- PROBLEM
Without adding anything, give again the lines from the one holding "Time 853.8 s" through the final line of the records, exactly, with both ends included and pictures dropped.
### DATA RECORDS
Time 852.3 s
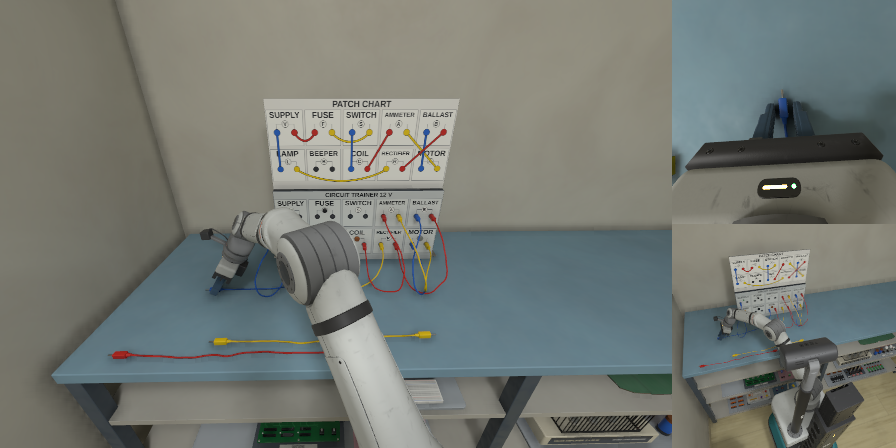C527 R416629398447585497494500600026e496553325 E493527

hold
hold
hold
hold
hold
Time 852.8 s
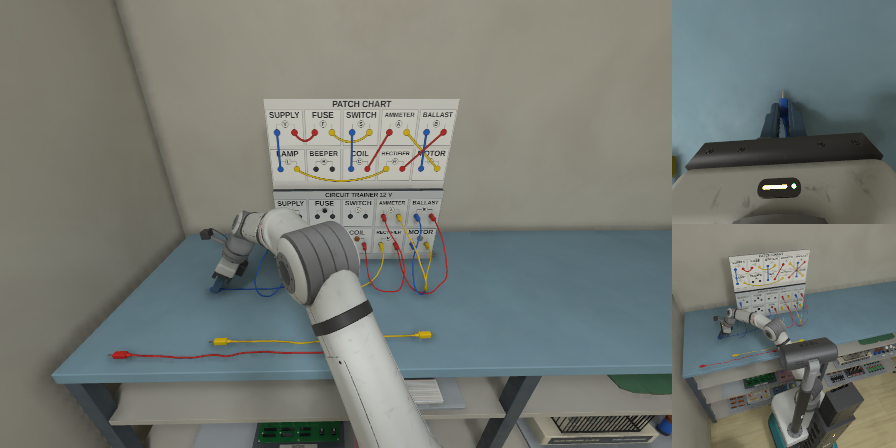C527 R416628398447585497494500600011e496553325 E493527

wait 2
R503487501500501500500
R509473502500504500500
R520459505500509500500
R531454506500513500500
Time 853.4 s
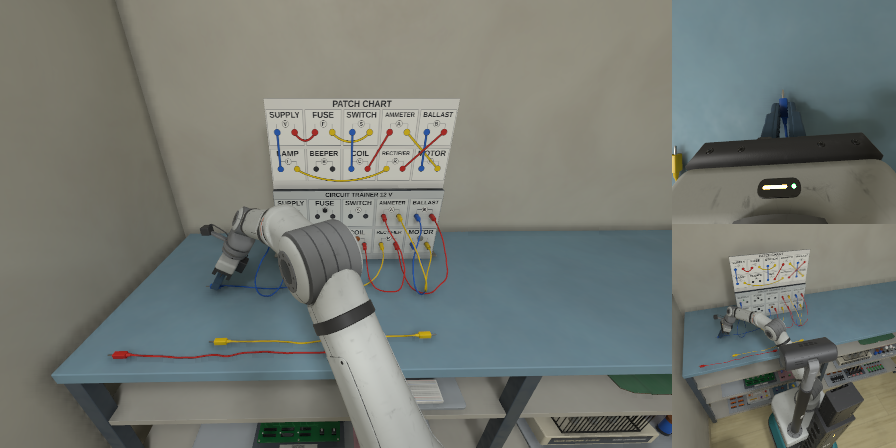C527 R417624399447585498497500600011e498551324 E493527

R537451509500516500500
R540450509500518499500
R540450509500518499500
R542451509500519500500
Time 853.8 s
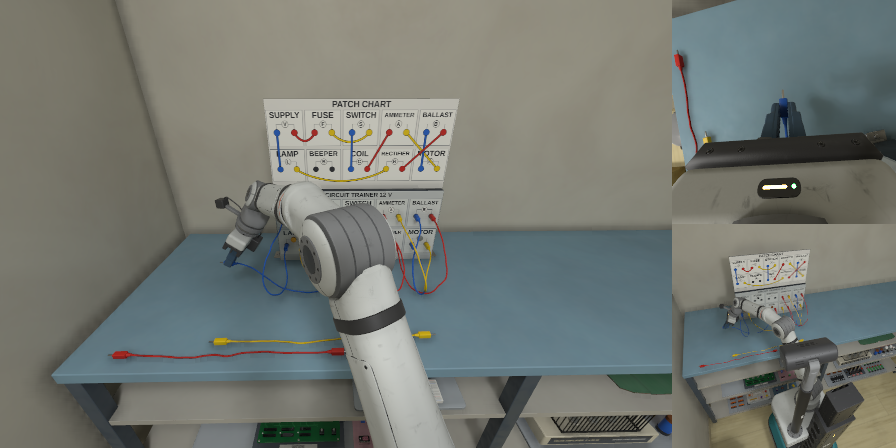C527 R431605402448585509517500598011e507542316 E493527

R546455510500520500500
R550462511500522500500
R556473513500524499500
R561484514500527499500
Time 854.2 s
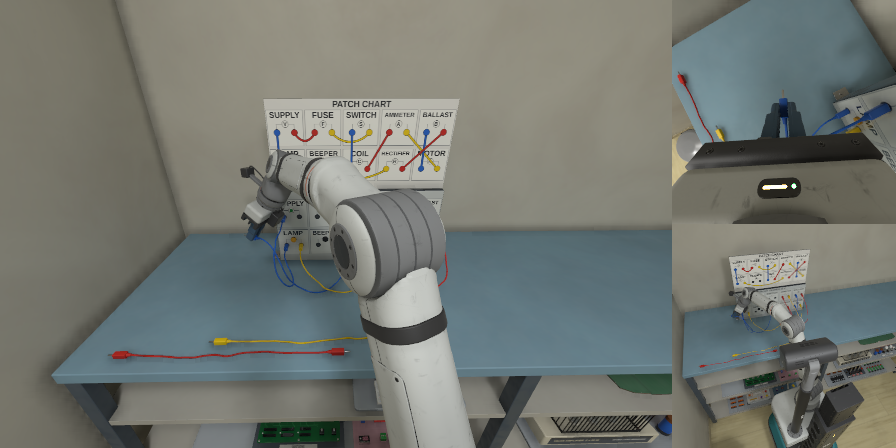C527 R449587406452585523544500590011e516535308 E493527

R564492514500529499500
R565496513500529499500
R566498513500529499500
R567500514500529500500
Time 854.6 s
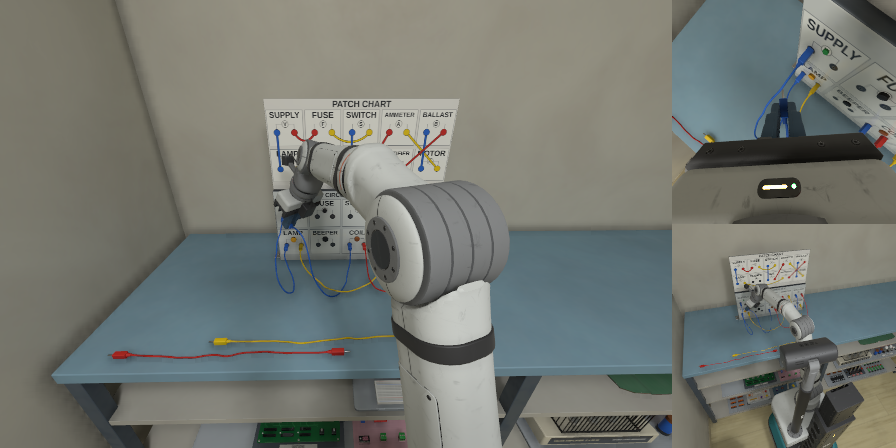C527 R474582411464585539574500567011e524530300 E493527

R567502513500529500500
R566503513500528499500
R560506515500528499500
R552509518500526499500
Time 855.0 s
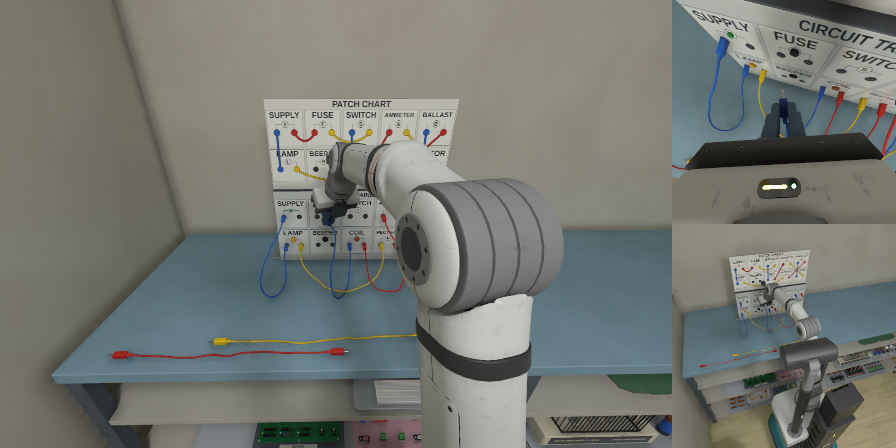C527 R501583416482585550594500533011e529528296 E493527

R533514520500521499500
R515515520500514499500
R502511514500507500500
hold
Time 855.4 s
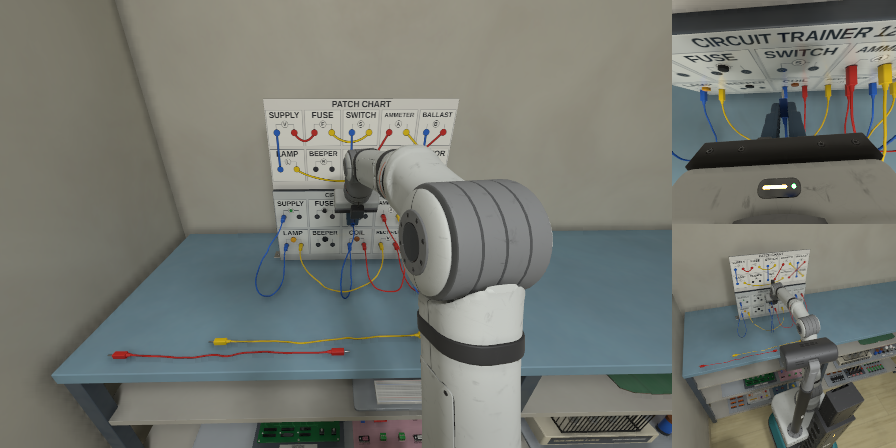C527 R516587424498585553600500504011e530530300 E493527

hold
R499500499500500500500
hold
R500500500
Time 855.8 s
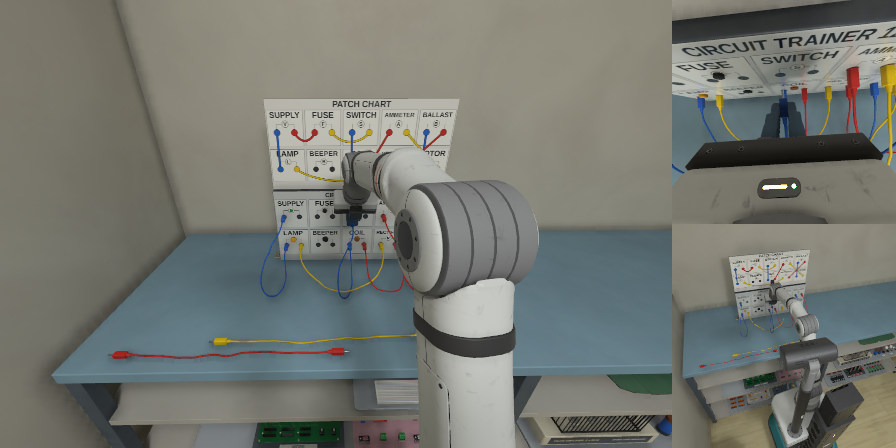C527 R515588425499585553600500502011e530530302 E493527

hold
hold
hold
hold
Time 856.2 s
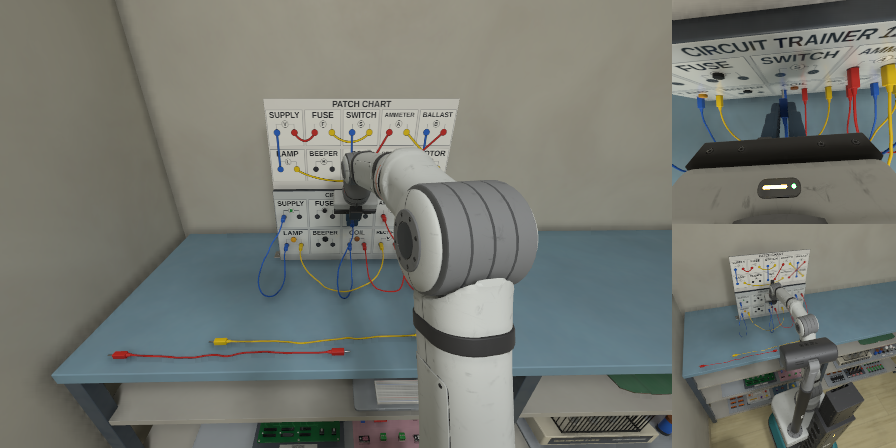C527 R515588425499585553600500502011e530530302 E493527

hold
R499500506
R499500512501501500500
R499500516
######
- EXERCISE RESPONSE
Time 853.8 s
C527 R431605402448585509517500598011e507542316 E493527

R546455510500520500500
R550462511500522500500
R556473513500524499500
R561484514500527499500
Time 854.2 s
C527 R449587406452585523544500590011e516535308 E493527

R564492514500529499500
R565496513500529499500
R566498513500529499500
R567500514500529500500
Time 854.6 s
C527 R474582411464585539574500567011e524530300 E493527

R567502513500529500500
R566503513500528499500
R560506515500528499500
R552509518500526499500
Time 855.0 s
C527 R501583416482585550594500533011e529528296 E493527

R533514520500521499500
R515515520500514499500
R502511514500507500500
hold
Time 855.4 s
C527 R516587424498585553600500504011e530530300 E493527

hold
R499500499500500500500
hold
R500500500
Time 855.8 s
C527 R515588425499585553600500502011e530530302 E493527

hold
hold
hold
hold
Time 856.2 s
C527 R515588425499585553600500502011e530530302 E493527

hold
R499500506
R499500512501501500500
R499500516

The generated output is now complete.